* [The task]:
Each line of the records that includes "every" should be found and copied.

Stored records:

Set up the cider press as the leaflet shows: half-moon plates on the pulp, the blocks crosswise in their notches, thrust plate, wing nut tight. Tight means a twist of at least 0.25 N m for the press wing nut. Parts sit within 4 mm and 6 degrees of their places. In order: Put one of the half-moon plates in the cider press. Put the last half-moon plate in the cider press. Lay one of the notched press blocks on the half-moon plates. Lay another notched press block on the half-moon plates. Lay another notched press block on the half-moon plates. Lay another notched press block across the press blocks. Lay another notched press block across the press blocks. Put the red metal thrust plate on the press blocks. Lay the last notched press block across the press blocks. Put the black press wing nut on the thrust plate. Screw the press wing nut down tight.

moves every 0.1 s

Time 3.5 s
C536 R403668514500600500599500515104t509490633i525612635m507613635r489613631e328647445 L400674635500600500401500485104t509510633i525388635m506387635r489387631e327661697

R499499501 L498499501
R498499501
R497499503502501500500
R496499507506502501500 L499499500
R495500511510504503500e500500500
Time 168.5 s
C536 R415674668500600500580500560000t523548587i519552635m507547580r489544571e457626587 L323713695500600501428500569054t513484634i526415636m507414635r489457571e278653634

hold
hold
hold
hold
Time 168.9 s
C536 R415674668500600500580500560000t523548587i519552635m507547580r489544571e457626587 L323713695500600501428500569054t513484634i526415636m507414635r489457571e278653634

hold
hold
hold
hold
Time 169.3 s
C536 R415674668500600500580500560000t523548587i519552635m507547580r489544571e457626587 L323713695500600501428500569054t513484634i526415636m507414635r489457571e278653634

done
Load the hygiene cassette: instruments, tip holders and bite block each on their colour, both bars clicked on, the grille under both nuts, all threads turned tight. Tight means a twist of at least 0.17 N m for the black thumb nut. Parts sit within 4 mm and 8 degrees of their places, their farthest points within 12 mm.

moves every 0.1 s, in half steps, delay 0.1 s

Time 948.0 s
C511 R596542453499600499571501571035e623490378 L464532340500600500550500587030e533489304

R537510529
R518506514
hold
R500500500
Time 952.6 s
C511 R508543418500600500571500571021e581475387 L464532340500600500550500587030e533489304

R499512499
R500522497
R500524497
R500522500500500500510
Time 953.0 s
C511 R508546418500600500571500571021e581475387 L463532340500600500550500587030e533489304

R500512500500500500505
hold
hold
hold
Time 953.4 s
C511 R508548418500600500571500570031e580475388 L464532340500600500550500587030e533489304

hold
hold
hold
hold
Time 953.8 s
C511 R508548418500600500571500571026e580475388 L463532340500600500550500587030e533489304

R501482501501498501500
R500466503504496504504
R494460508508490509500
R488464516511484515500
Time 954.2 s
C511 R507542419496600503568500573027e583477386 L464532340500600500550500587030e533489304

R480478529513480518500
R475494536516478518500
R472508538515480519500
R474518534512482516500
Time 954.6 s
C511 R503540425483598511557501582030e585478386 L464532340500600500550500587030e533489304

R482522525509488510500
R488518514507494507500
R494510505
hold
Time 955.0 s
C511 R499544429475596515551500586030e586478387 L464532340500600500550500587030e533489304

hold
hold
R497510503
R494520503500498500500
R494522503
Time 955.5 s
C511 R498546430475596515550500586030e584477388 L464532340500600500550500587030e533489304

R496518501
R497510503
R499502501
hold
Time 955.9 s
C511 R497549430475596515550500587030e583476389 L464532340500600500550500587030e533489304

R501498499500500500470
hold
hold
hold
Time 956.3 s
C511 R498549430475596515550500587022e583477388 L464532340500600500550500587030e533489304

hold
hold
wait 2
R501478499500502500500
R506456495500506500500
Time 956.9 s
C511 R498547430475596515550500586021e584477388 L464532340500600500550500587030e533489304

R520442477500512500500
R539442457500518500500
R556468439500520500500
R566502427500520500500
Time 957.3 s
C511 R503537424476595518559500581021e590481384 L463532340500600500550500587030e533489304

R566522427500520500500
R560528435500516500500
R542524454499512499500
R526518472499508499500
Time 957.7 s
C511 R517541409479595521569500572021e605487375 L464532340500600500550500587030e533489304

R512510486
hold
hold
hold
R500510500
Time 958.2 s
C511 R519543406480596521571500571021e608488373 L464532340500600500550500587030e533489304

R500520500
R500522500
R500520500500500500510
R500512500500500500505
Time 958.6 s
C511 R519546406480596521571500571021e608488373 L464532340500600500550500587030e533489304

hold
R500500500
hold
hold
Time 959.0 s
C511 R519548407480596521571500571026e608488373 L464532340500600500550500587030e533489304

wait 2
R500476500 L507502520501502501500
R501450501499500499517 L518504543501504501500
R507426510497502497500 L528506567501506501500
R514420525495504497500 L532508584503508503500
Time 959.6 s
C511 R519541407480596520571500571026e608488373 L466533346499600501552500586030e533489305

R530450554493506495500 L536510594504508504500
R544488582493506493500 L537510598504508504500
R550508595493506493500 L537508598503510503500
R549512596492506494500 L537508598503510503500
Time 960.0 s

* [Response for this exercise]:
moves every 0.1 s
moves every 0.1 s, in half steps, delay 0.1 s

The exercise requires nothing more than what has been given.